6. Cognitive Resilience and Functional Connectivity
6.1 Topological Structure and Cognitive Resilience

The preclinical phase of neurodegenerative conditions is characterized by structural alterations in the brain that lack significant clinical features. During the early stages of the disease, cognitive decline is influenced by cognitive resilience and compensatory mechanisms, but the functional neural mechanisms that underlie cognitive resilience are not yet fully understood. This organization is typified by a “small-world” topology with densely connected hubs that minimize the topological distance, or path length, between network modules. The path length can serve as a measure of global or regional network efficiency. Networks exhibiting efficient small-world topologies are intrinsically resistant to disruptions stemming from the removal of network nodes or connections [118, 119]. During the preclinical phase of a disease, the resilience of the brain to structural changes can be influenced by topological heterogeneity or active compensation, with some studies proposing that topology may have a greater impact. Analogous to many ecological and artificial networks, the small-world topological structure of the brain network balances the metabolic expense of long-range connections (path length) between any two points in the network with common connections between locally interconnected nodes [120] (Fig. 5, Ref. [100]).

Fig. 5.

The network structure characteristics of brain cognitive resilience. The greater the global efficiency of the brain in terms of information transmission, the more adept it is at mobilizing neuronal resources, albeit at a higher energy cost. Conversely, high connectivity between local and long-distance brain regions may strike a balance between energy expenditure and efficiency. Adapted from (Bullmore and Sporns [100]). Figure was created using Adobe Photoshop (2018 19.1.9, Adobe Inc., San Jose, CA, USA).

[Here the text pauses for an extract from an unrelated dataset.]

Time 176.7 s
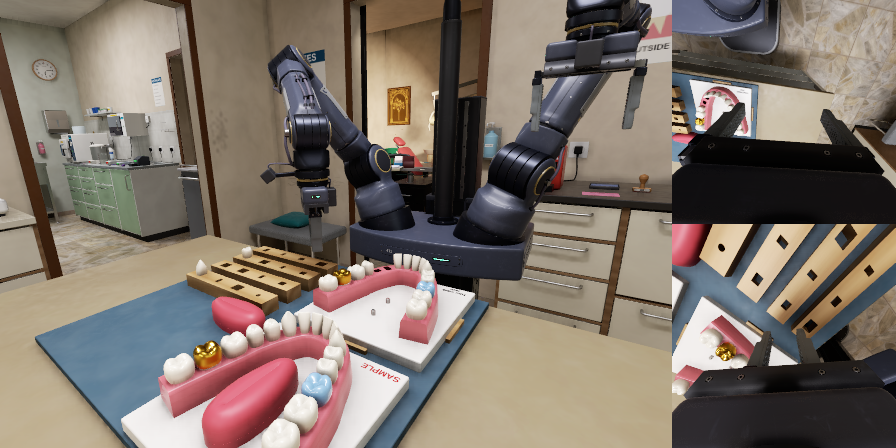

6.2 Separation and Integration of Network Modules

Among patients, modifications in network connectivity are consistently linked to a reduction in cognitive function [121] or a decreased reaction to treatment [122]. Conversely, the integration of network structures confers resilience in the initial stages of the disease, safeguarding cognitive well-being even in the presence of established neuropathology and cerebral atrophy. Specifically, preserving the effective organization of the brain’s functional network sustains cognitive ability even in the face of presymptomatic cortical atrophy and decreased network connectivity [123]. Recent investigations have revealed novel organizational structures within brain network modules. These structures demonstrate that cognitive resilience in AD is correlated with increased functional connectivity of cognitive control and salient network hubs [124, 125], as well as elevated glucose metabolism and brain activation in the anterior cingulate and temporal cortex [126, 127]. To enhance comprehension of the underlying mechanisms through which global brain functional network topology promotes cognitive resilience, an approach that utilizes resting-state fMRI to establish segregation between functional networks as a potential neural substrate for cognitive resilience is proposed [128]. The brain is comprised of network modules interlinked with each other [129, 130], each corresponding to a set of densely linked regions [131]. This modular functional organization of the brain, manifested in the form of segregated functional network modules, is a critical feature in maintaining cognitive capacity [100, 105].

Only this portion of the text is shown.